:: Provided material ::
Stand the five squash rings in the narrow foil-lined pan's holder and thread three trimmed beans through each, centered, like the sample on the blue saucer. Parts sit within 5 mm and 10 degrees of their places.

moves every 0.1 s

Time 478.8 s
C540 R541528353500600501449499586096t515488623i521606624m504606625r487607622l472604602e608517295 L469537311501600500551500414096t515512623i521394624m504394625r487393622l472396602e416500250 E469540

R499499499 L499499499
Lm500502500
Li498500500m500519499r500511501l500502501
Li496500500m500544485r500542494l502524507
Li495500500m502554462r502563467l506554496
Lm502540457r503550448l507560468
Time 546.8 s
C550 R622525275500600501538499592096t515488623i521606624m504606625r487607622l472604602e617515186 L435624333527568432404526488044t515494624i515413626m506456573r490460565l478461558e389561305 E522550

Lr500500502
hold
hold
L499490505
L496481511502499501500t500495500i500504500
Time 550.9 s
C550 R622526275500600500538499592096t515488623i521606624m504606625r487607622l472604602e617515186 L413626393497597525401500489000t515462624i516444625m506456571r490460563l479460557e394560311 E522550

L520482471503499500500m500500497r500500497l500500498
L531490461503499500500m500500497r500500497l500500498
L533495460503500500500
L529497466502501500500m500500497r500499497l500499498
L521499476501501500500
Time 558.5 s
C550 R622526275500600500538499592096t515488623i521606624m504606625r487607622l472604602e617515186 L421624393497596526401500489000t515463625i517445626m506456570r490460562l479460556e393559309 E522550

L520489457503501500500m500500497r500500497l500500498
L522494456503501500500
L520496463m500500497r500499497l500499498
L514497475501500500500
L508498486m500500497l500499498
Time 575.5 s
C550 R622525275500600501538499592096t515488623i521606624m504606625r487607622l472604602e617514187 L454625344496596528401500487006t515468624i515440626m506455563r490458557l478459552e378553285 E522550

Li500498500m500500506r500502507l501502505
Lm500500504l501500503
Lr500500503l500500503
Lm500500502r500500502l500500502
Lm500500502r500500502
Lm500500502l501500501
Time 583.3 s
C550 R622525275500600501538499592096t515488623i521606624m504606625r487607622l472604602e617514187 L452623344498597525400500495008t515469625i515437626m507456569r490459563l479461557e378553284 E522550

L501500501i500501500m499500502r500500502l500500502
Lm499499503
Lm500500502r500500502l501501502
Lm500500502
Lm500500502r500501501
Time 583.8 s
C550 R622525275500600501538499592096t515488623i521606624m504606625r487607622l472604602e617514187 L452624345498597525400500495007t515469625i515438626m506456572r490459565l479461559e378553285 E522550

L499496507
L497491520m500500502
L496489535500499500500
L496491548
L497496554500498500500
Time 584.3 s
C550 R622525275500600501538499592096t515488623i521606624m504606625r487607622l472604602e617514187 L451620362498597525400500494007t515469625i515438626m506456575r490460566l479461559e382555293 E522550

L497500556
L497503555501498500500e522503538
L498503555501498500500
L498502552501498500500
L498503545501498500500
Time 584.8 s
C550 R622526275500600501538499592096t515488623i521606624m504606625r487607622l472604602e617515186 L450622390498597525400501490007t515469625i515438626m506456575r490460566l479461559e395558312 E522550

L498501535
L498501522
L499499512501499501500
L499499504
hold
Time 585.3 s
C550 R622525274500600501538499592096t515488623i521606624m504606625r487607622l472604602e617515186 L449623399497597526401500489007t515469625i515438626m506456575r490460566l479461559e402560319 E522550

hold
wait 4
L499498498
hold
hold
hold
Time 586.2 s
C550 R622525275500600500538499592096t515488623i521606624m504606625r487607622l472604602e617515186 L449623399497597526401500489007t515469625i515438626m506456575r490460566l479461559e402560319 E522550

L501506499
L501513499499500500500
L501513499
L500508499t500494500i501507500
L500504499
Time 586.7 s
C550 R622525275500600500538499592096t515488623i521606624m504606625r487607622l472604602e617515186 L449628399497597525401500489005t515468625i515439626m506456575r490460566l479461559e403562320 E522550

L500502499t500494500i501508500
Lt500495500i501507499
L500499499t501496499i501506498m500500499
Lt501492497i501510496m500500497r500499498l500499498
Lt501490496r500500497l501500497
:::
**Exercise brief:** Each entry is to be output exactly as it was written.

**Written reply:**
Stand the five squash rings in the narrow foil-lined pan's holder and thread three trimmed beans through each, centered, like the sample on the blue saucer. Parts sit within 5 mm and 10 degrees of their places.

moves every 0.1 s

Time 478.8 s
C540 R541528353500600501449499586096t515488623i521606624m504606625r487607622l472604602e608517295 L469537311501600500551500414096t515512623i521394624m504394625r487393622l472396602e416500250 E469540

R499499499 L499499499
Lm500502500
Li498500500m500519499r500511501l500502501
Li496500500m500544485r500542494l502524507
Li495500500m502554462r502563467l506554496
Lm502540457r503550448l507560468
Time 546.8 s
C550 R622525275500600501538499592096t515488623i521606624m504606625r487607622l472604602e617515186 L435624333527568432404526488044t515494624i515413626m506456573r490460565l478461558e389561305 E522550

Lr500500502
hold
hold
L499490505
L496481511502499501500t500495500i500504500
Time 550.9 s
C550 R622526275500600500538499592096t515488623i521606624m504606625r487607622l472604602e617515186 L413626393497597525401500489000t515462624i516444625m506456571r490460563l479460557e394560311 E522550

L520482471503499500500m500500497r500500497l500500498
L531490461503499500500m500500497r500500497l500500498
L533495460503500500500
L529497466502501500500m500500497r500499497l500499498
L521499476501501500500
Time 558.5 s
C550 R622526275500600500538499592096t515488623i521606624m504606625r487607622l472604602e617515186 L421624393497596526401500489000t515463625i517445626m506456570r490460562l479460556e393559309 E522550

L520489457503501500500m500500497r500500497l500500498
L522494456503501500500
L520496463m500500497r500499497l500499498
L514497475501500500500
L508498486m500500497l500499498
Time 575.5 s
C550 R622525275500600501538499592096t515488623i521606624m504606625r487607622l472604602e617514187 L454625344496596528401500487006t515468624i515440626m506455563r490458557l478459552e378553285 E522550

Li500498500m500500506r500502507l501502505
Lm500500504l501500503
Lr500500503l500500503
Lm500500502r500500502l500500502
Lm500500502r500500502
Lm500500502l501500501
Time 583.3 s
C550 R622525275500600501538499592096t515488623i521606624m504606625r487607622l472604602e617514187 L452623344498597525400500495008t515469625i515437626m507456569r490459563l479461557e378553284 E522550

L501500501i500501500m499500502r500500502l500500502
Lm499499503
Lm500500502r500500502l501501502
Lm500500502
Lm500500502r500501501
Time 583.8 s
C550 R622525275500600501538499592096t515488623i521606624m504606625r487607622l472604602e617514187 L452624345498597525400500495007t515469625i515438626m506456572r490459565l479461559e378553285 E522550

L499496507
L497491520m500500502
L496489535500499500500
L496491548
L497496554500498500500
Time 584.3 s
C550 R622525275500600501538499592096t515488623i521606624m504606625r487607622l472604602e617514187 L451620362498597525400500494007t515469625i515438626m506456575r490460566l479461559e382555293 E522550

L497500556
L497503555501498500500e522503538
L498503555501498500500
L498502552501498500500
L498503545501498500500
Time 584.8 s
C550 R622526275500600501538499592096t515488623i521606624m504606625r487607622l472604602e617515186 L450622390498597525400501490007t515469625i515438626m506456575r490460566l479461559e395558312 E522550

L498501535
L498501522
L499499512501499501500
L499499504
hold
Time 585.3 s
C550 R622525274500600501538499592096t515488623i521606624m504606625r487607622l472604602e617515186 L449623399497597526401500489007t515469625i515438626m506456575r490460566l479461559e402560319 E522550

hold
wait 4
L499498498
hold
hold
hold
Time 586.2 s
C550 R622525275500600500538499592096t515488623i521606624m504606625r487607622l472604602e617515186 L449623399497597526401500489007t515469625i515438626m506456575r490460566l479461559e402560319 E522550

L501506499
L501513499499500500500
L501513499
L500508499t500494500i501507500
L500504499
Time 586.7 s
C550 R622525275500600500538499592096t515488623i521606624m504606625r487607622l472604602e617515186 L449628399497597525401500489005t515468625i515439626m506456575r490460566l479461559e403562320 E522550

L500502499t500494500i501508500
Lt500495500i501507499
L500499499t501496499i501506498m500500499
Lt501492497i501510496m500500497r500499498l500499498
Lt501490496r500500497l501500497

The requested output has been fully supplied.